What do you mean by work better here? If it's for better accuracy then no they are not better at the same weight dimensions.

The big thing is that sparse models allow you to train models with significantly larger dimensionality, blowing up the dimensions several orders of magnitudes. More dimensions leading to better results does not seem to be under a lot of contention, the open questions are more about quantifying that. It's simply not shown experimentally because the hardware is not there to train it.

The big thing is that sparse models allow you to train models with significantly larger dimensionality, blowing up the dimensions several orders of magnitudes.

Do you have any evidence to support this statement? Or are you imagining some not yet invented algorithms running on some not yet invented hardware?
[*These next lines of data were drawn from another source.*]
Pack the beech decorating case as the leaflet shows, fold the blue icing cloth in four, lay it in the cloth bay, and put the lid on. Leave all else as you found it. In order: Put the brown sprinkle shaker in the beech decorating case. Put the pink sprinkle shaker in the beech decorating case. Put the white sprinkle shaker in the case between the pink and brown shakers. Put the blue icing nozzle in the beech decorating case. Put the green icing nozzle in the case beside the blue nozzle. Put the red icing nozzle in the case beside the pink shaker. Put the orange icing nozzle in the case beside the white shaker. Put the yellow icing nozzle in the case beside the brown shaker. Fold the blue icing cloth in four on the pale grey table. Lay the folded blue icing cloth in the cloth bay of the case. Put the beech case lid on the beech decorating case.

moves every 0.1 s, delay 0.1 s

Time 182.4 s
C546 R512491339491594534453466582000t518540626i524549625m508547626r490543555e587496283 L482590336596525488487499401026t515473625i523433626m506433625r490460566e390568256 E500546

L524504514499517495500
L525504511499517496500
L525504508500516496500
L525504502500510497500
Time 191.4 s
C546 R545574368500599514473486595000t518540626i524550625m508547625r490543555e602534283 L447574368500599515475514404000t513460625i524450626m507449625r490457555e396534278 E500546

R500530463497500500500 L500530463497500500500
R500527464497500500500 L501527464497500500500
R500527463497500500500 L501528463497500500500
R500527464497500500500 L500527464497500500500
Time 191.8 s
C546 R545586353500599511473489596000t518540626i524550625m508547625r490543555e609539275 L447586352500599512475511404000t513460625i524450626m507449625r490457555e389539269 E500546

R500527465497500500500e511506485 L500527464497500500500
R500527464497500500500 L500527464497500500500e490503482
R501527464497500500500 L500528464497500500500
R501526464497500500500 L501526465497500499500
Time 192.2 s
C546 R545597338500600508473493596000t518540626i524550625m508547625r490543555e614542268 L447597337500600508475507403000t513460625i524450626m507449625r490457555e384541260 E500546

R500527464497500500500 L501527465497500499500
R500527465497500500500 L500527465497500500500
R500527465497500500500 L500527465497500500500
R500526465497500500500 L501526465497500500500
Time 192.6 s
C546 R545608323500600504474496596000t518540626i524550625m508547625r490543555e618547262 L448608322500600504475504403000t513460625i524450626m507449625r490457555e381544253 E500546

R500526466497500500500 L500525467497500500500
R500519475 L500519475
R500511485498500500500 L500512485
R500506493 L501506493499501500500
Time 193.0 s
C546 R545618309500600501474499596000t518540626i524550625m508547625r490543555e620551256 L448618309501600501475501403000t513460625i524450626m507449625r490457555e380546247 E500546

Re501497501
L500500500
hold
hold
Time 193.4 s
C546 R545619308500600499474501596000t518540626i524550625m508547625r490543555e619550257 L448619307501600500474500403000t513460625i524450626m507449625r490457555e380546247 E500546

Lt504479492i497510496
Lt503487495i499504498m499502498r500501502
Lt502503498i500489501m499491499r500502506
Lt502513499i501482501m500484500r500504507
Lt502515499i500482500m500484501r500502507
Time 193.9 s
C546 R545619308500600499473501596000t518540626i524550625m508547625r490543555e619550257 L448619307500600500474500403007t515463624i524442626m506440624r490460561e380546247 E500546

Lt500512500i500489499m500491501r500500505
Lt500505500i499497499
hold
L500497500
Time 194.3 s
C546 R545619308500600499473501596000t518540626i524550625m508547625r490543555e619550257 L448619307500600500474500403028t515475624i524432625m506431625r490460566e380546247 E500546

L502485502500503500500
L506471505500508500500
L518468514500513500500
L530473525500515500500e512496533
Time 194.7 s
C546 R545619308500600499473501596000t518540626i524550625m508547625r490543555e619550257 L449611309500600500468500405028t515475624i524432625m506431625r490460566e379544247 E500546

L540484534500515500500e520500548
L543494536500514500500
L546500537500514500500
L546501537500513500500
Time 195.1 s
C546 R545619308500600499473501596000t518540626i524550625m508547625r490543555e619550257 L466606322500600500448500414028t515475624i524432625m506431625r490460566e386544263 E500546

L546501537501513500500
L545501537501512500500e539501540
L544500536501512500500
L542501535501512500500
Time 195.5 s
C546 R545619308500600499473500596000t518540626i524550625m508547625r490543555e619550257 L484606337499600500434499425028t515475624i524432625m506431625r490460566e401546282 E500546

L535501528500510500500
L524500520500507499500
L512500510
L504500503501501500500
  • Sparse matrices can increase in dimension while keeping the same number of non-zeroes, that part is self evident. Sparse weights models can be trained, you probably are already aware of RigL and SRigL, there is similar other related work on unstructured and structured sparse training. You could argue that those adapt their algorithm to be executable on GPUs and that none are training at x100 or x1000 dimensions. Yes, that is the part that requires access to sparse compute hardware acceleration, which exists as prototypes [1] or are extremely expensive (Cerebras).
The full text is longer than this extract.